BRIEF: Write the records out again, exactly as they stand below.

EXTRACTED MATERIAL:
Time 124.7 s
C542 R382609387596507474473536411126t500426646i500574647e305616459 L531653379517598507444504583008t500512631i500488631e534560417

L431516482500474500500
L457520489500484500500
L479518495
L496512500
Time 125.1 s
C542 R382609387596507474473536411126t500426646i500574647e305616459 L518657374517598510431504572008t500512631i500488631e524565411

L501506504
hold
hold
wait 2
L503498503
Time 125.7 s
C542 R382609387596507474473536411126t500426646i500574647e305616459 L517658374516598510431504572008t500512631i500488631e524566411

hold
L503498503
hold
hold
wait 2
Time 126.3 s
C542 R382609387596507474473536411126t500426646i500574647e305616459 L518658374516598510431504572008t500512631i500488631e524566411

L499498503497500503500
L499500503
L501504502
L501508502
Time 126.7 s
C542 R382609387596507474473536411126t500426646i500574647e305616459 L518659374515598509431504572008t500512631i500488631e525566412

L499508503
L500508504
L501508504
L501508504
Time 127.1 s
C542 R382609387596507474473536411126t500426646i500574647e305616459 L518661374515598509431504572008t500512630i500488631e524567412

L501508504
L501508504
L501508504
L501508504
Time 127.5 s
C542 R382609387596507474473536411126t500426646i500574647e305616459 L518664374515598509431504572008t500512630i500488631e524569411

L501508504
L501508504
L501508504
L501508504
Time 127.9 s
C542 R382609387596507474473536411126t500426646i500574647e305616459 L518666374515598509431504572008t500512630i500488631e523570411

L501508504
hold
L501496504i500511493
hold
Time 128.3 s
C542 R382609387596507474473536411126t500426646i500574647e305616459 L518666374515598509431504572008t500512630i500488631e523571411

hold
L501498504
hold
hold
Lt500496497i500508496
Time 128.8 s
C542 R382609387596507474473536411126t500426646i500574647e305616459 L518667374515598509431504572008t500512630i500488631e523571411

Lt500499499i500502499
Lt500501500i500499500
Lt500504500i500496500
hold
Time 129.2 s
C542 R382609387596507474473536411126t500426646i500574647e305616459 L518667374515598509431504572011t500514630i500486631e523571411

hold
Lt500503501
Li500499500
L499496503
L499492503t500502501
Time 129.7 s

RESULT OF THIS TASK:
Time 124.7 s
C542 R382609387596507474473536411126t500426646i500574647e305616459 L531653379517598507444504583008t500512631i500488631e534560417

L431516482500474500500
L457520489500484500500
L479518495
L496512500
Time 125.1 s
C542 R382609387596507474473536411126t500426646i500574647e305616459 L518657374517598510431504572008t500512631i500488631e524565411

L501506504
hold
hold
wait 2
L503498503
Time 125.7 s
C542 R382609387596507474473536411126t500426646i500574647e305616459 L517658374516598510431504572008t500512631i500488631e524566411

hold
L503498503
hold
hold
wait 2
Time 126.3 s
C542 R382609387596507474473536411126t500426646i500574647e305616459 L518658374516598510431504572008t500512631i500488631e524566411

L499498503497500503500
L499500503
L501504502
L501508502
Time 126.7 s
C542 R382609387596507474473536411126t500426646i500574647e305616459 L518659374515598509431504572008t500512631i500488631e525566412

L499508503
L500508504
L501508504
L501508504
Time 127.1 s
C542 R382609387596507474473536411126t500426646i500574647e305616459 L518661374515598509431504572008t500512630i500488631e524567412

L501508504
L501508504
L501508504
L501508504
Time 127.5 s
C542 R382609387596507474473536411126t500426646i500574647e305616459 L518664374515598509431504572008t500512630i500488631e524569411

L501508504
L501508504
L501508504
L501508504
Time 127.9 s
C542 R382609387596507474473536411126t500426646i500574647e305616459 L518666374515598509431504572008t500512630i500488631e523570411

L501508504
hold
L501496504i500511493
hold
Time 128.3 s
C542 R382609387596507474473536411126t500426646i500574647e305616459 L518666374515598509431504572008t500512630i500488631e523571411

hold
L501498504
hold
hold
Lt500496497i500508496
Time 128.8 s
C542 R382609387596507474473536411126t500426646i500574647e305616459 L518667374515598509431504572008t500512630i500488631e523571411

Lt500499499i500502499
Lt500501500i500499500
Lt500504500i500496500
hold
Time 129.2 s
C542 R382609387596507474473536411126t500426646i500574647e305616459 L518667374515598509431504572011t500514630i500486631e523571411

hold
Lt500503501
Li500499500
L499496503
L499492503t500502501
Time 129.7 s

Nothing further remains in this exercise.